Support Questions

Find answers, ask questions, and share your expertise

How to ingest files based on the YYYYMMDD in their filename

avatar
New Contributor

What I want to do:

I'm finding a way to get the content of a file based on its filename.

All of the target files are in the same directory, but I'd like to select only the files which has "_{Today's YYYYMMDD}.tsv" as their postfix.

For example, if today is 20171113,

/same/dir/testfile_20171113.tsv -> OK. I'd like to ingest this file.

/same/dir/testfile2_20171113.tsv -> OK. This one is also a target.

/same/dir/testfile_20171114.tsv -> NG because this YYYYMMDD is not today.

/same/dir/testfile_2017111.tsv -> NG because the timestamp is not in the format of YYYYMMDD.

/same/dir/testfile_20171113.tsv.processed -> NG because the filename does not end with ".tsv".

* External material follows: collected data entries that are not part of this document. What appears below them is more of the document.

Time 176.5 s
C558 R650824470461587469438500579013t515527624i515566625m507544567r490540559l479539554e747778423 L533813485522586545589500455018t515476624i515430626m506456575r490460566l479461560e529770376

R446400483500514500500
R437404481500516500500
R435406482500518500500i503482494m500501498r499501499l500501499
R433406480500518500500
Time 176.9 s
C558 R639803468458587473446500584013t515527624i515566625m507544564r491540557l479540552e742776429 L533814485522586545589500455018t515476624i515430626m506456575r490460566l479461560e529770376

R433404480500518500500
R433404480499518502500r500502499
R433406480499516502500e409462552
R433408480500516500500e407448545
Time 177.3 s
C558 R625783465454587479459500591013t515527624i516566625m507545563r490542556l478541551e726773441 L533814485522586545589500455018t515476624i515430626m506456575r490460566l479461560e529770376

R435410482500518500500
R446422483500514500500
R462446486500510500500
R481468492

/another/dir/testfile_20171113.tsv -> NG because this file is on another directory

What I have investigated:

I have gone through these docs and tried ListFile Processor and GetFile Processor,

https://community.hortonworks.com/questions/38120/how-to-get-files-based-on-the-time-stamp-in-nifi.h...

https://community.hortonworks.com/questions/39553/how-to-get-files-based-on-dates-in-nifi.html

I tried to input "[^\.].*_${now():format('yyyyMMdd')}\.tsv$" as "File Filter", but got an error which said "Not a valid Java Regular Expression".

As far as I checked, "File Filter" on both of ListFile and GetFile use StandardValidators.REGULAR_EXPRESSION_VALIDATOR as their validators, and unfortunately this validator does not interpret Nifi Expression Language.

https://github.com/apache/nifi/blob/master/nifi-commons/nifi-utils/src/main/java/org/apache/nifi/pro...

https://github.com/apache/nifi/blob/master/nifi-commons/nifi-utils/src/main/java/org/apache/nifi/pro...

Question

* Is there any way to inject an expression language into StandardValidators.REGULAR_EXPRESSION_VALIDATOR?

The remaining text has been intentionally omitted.